Concerning the fix, it seems a nice fix, but I’ve a few remarks/questions:

  • tests are indeed a problem, so disabling them for this kind of stuff would be nice indeed (if possible an option to disable tests when somebody wants to recompile sage would be nice if it does already exist. I remember losing an afternoon to wait for the end of sage tests when the last version were not yet built by hydra)
  • does that also mean that it will rebuild the full sage at every change?
  • is the pythonRuntimeDeps also used by all kernels, namely sage’s kernel, python’s 2 kernel and python’s 3 kernels?

Thanks again for the help!

Thanks!

Well, the sage repl builds on top of ipython (e.g. jupyter). Just like you can now do

nix-shell -p 'python2.withPackages(ps : with ps; [ipython numpy])'

And then have a ipython repl with numpy available, you should ideally be able to do the same with sage instead of ipython. The sage binary would then just be a thin wrapper that starts the ipython based repl. More importantly, it could start that repl based on any python environment that includes sage.

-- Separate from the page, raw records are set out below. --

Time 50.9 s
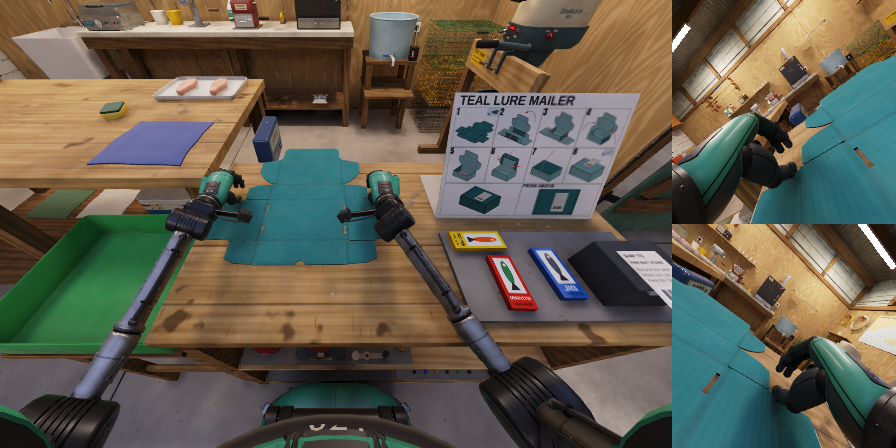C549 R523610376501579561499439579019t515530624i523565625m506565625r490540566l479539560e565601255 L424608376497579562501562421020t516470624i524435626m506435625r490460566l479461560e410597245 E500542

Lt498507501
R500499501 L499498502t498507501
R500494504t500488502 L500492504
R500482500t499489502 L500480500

Not impossible (hence the work in progress hack I linked earlier), but upstream certainly doesn’t make it easy due to all the environment variables necessary. If I get that hack to working condition, we’d be the first distro to my knowledge with a fully functional python-library sage.

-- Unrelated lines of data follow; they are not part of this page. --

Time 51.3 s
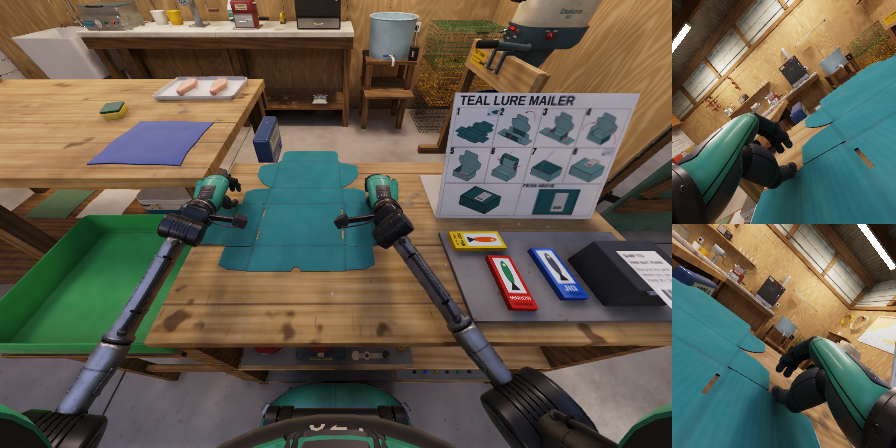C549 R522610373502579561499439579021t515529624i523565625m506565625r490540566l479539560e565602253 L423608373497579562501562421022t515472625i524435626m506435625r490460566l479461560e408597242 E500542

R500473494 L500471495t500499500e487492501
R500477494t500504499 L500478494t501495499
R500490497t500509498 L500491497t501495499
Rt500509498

  • Get a local checkout of nixpkgs (git clone https://github.com/nixos/nixpkgs.git).
  • cd into it, check out the version of nixpkgs you want to work with. If you want to stay in the release channel, that would be git checkout release-19.03. You can also stay on master to work with the bleeding edge.
  • Edit the list in the file I mentioned earlier. Maybe manually disable the tests by setting doInstallCheck = false; in pkgs/applications/science/math/sage/sage-tests.nix.
  • You can now do one of several things:
    • Just build sage without including it in you system environment: nix build -f. sage. A result symlink will be placed in your current working directory, pointing to the sage build. Launch with result/bin/sage.
    • Create a temporary environment with sage installed: nix-shell -I nixpkgs=. -p sage. You’ll be in a bash shell with the proper sage in PATH.
    • If you’re on nixos, rebuild your system based on this patched nixpkgs checkout: sudo nixos-rebuild -I nixpkgs=. switch
    • If you’re not on nixos, you can probably convince nix-env to install the right sage version. I have never really used nix-env though.

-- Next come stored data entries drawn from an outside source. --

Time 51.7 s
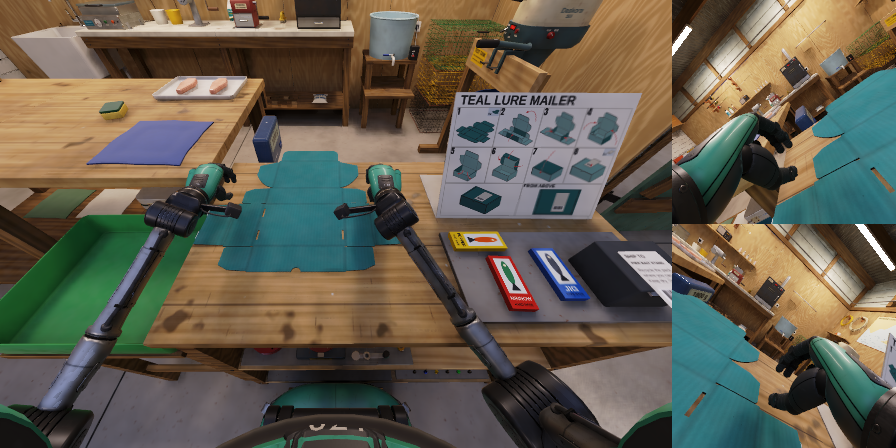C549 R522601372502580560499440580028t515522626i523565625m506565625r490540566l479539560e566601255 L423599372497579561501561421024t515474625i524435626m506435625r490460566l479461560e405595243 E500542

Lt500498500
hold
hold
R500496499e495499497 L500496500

I thought about this before, but I am a bit hesitant about a user facing option to disable tests. That means it may theoretically happen that sage is broken in some non-obvious way (i.e. wrong calculation results) and you wouldn’t notice. Thats not very likely, but could happen. At least right now, sage would fail its tests in that case.

No, since the deps are only used and runtime (and therefore also test time), not build time.

You mean when using the sage jupyter notebook? I think yes, that should use sages python environment.

and I guess there is a better way than maintaining a fork of the full nixpkgs repo

Missed that part. Usually yes, you could either use package.override {...} or overlays. However since the sage package is pretty complicated and consists of multiple layers (unfortunately, I’d love to simplify it) its not that easy to override the right thing as long as I don’t add an explicit config option.

Ok great, thanks a lot for everything, and let me know if you get some progress !

I’m not sure what you mean. Progress on what exactly?